Hearing that word everyone pulled back from the door.  Radiation is so hard to remember, it’s so invisible, but once someone mentions it, there is nothing else to think of.

 “Right,” I said.  “Thanks for bringing them home.  Good luck to you.  We hear on the Internet that the radiation is still high; you’re okay for a few minutes right now, but not much more for a while.”

“Yes,” said Roger Alsde, “that’s what I understand also.  I live on South Street so I was able to bring your young men home.  Goodbye.” 

With that he turned and left.

 “Thanks,” I called out.  But, I don’t know if you have a home to go to.  South Street is close to the top of the hill.
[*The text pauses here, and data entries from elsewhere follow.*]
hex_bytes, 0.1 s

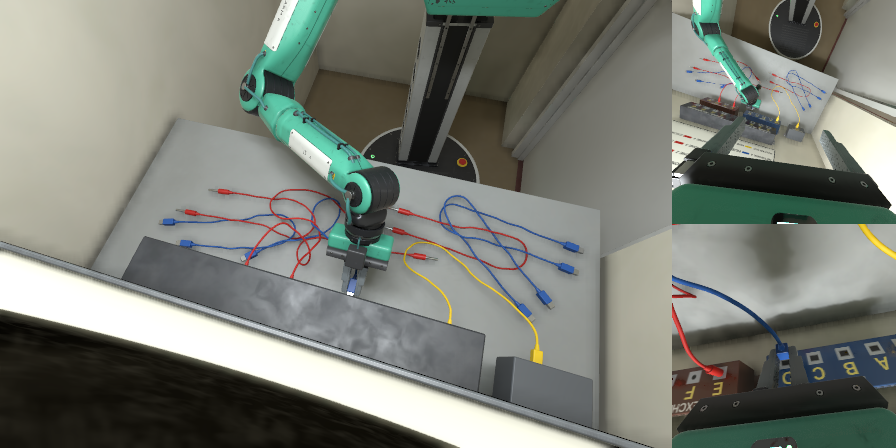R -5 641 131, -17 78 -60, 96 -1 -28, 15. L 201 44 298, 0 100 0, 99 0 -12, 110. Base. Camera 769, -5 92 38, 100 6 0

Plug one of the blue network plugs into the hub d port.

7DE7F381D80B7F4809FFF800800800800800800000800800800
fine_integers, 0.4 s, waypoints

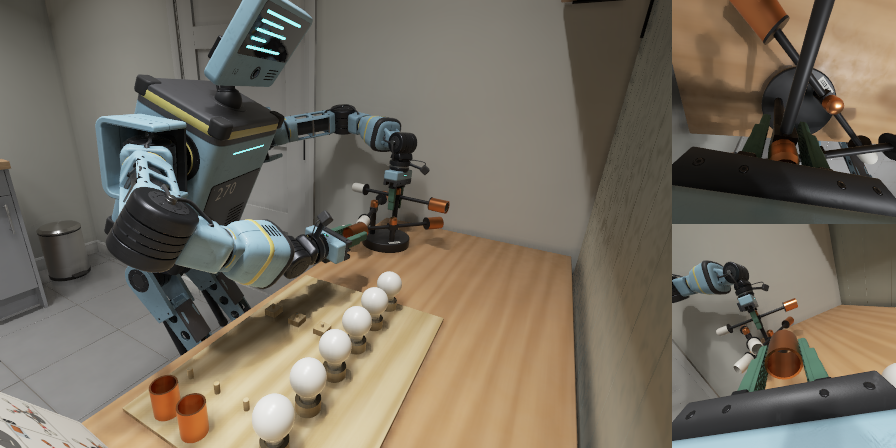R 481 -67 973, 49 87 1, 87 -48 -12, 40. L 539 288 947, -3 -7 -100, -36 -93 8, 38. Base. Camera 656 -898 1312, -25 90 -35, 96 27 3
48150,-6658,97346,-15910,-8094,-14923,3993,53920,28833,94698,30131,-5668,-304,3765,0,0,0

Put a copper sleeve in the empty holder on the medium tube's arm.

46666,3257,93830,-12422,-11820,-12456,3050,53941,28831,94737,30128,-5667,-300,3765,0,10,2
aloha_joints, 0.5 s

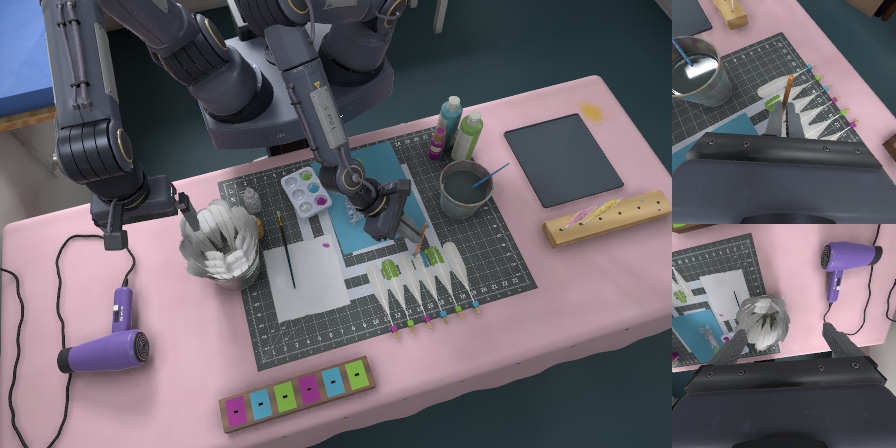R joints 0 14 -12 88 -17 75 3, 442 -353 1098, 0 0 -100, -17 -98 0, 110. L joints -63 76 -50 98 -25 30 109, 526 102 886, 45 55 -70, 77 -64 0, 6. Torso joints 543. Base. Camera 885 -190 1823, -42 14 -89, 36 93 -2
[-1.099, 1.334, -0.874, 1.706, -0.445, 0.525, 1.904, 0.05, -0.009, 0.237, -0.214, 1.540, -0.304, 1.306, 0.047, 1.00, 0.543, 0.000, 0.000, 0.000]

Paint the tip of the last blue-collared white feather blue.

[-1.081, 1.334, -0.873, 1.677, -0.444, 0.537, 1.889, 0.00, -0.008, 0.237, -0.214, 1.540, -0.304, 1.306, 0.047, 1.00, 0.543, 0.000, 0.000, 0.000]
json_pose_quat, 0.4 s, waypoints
 I couldn’t figure out why the return of Naleef and Deon seemed so strange.  At the time I thought that they didn’t come inside spontaneously because Alsde’s steely grip made them numb, but I learned a year later from Naleef that he was afraid we wouldn’t want him back.  He said that he felt unclean from all the dust and that we would just kick him out for being too contaminated. 

 One never know what is going on in these guys’ minds sometimes.

 TT and Terry helped Deon and Naleef out of their plastic radiation suits and then led them to the showers.

 When they returned the guys gravitated into the Commons room to jive with Deon, who returned to his old hyper self as soon as Terry released her grip on his now scrubbed hand.  He immediately regaled his house brothers with stories of how he terrorized an entire school for twenty-four hours. 

 “Running through the halls as the Z-Man at 2:00 am,” I heard Deon claim, and then interpreting the rest of his message we learned that after the teachers captured Deon they locked him up in the principal’s office.  Deon then entertained himself for the remainder of the night by rifling open the principal’s desk, finding the keys to all the cabinets and dumping over three-thousand files into a big pile in the middle of the principal’s office.

 “I’m glad that teacher brought them back, and just didn’t duck tape Deon to a tree somewhere.”

 “Yeah,” said Terry.  “Alsde must have been elected to bring them here and as a reward he gets to go home, if the honor doesn’t kill him.”

 “Yeah, funny choice, eh?”

 “Grafton Street must’ve been hell last, we’ve got them.”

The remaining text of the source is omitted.